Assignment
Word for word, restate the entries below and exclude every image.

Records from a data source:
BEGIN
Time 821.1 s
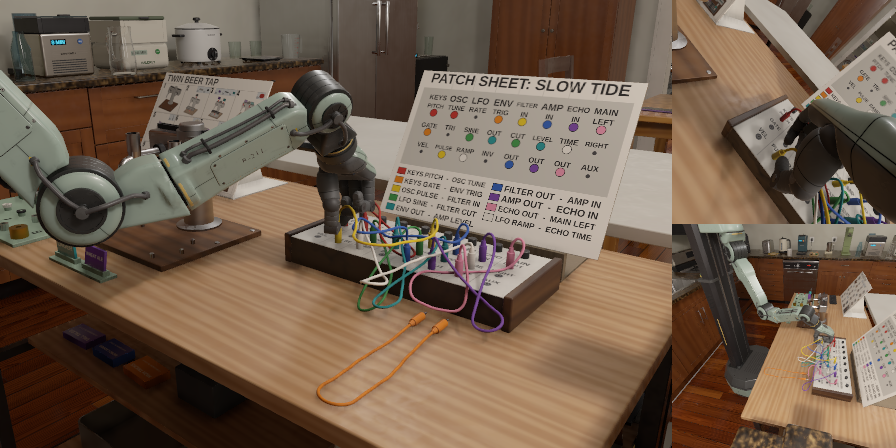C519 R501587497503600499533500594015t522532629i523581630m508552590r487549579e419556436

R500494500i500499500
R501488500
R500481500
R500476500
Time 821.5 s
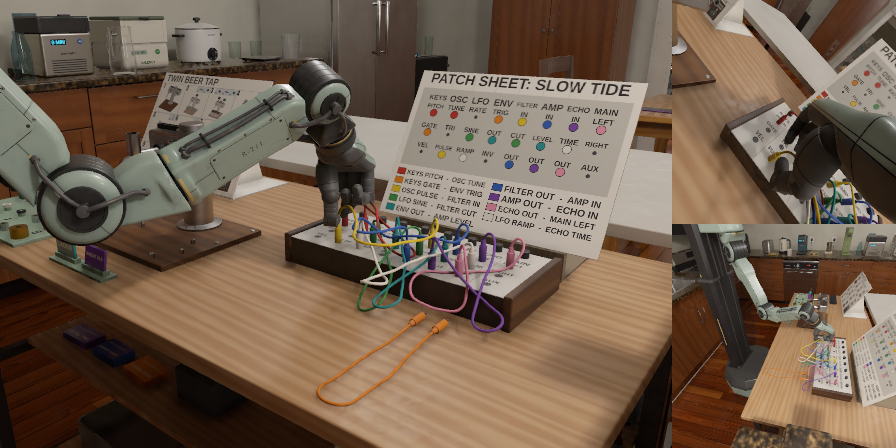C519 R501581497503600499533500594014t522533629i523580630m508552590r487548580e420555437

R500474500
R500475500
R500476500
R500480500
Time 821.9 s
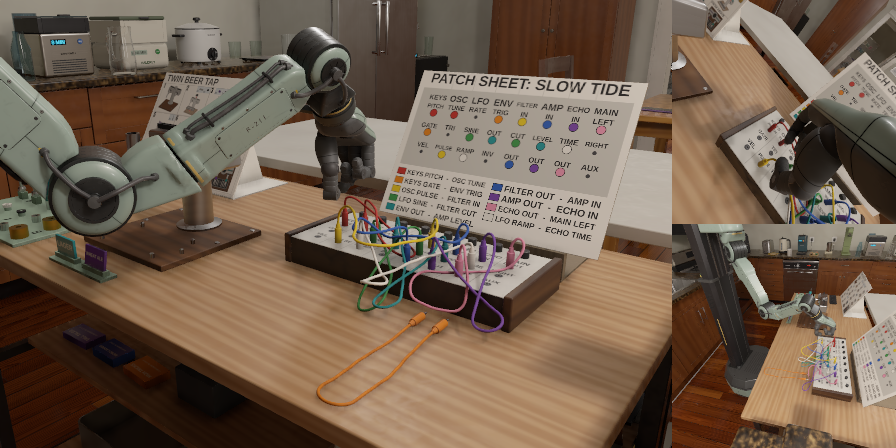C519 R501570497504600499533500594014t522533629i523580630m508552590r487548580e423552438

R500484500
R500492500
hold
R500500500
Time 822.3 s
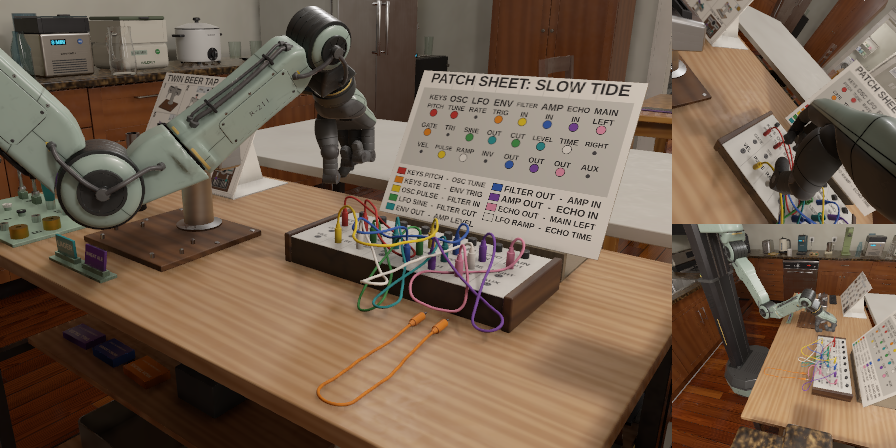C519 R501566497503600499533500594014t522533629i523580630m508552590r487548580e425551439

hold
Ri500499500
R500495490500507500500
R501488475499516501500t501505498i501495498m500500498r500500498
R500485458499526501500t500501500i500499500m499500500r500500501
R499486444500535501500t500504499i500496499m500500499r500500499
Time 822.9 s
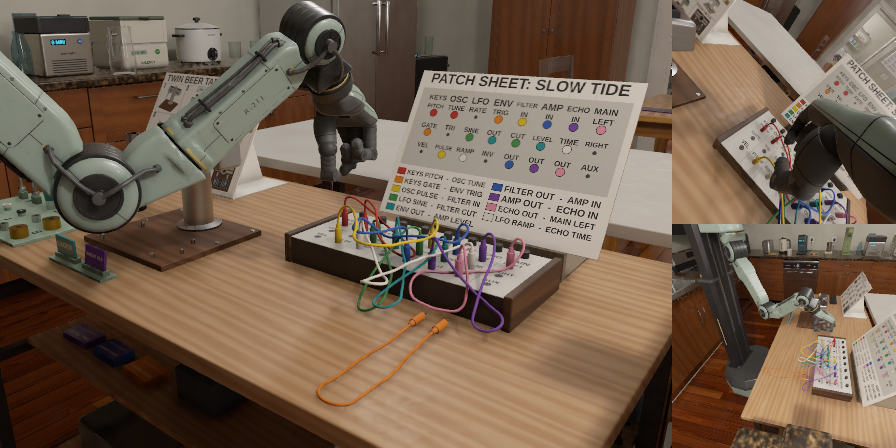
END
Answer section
Time 821.1 s
C519 R501587497503600499533500594015t522532629i523581630m508552590r487549579e419556436

R500494500i500499500
R501488500
R500481500
R500476500
Time 821.5 s
C519 R501581497503600499533500594014t522533629i523580630m508552590r487548580e420555437

R500474500
R500475500
R500476500
R500480500
Time 821.9 s
C519 R501570497504600499533500594014t522533629i523580630m508552590r487548580e423552438

R500484500
R500492500
hold
R500500500
Time 822.3 s
C519 R501566497503600499533500594014t522533629i523580630m508552590r487548580e425551439

hold
Ri500499500
R500495490500507500500
R501488475499516501500t501505498i501495498m500500498r500500498
R500485458499526501500t500501500i500499500m499500500r500500501
R499486444500535501500t500504499i500496499m500500499r500500499
Time 822.9 s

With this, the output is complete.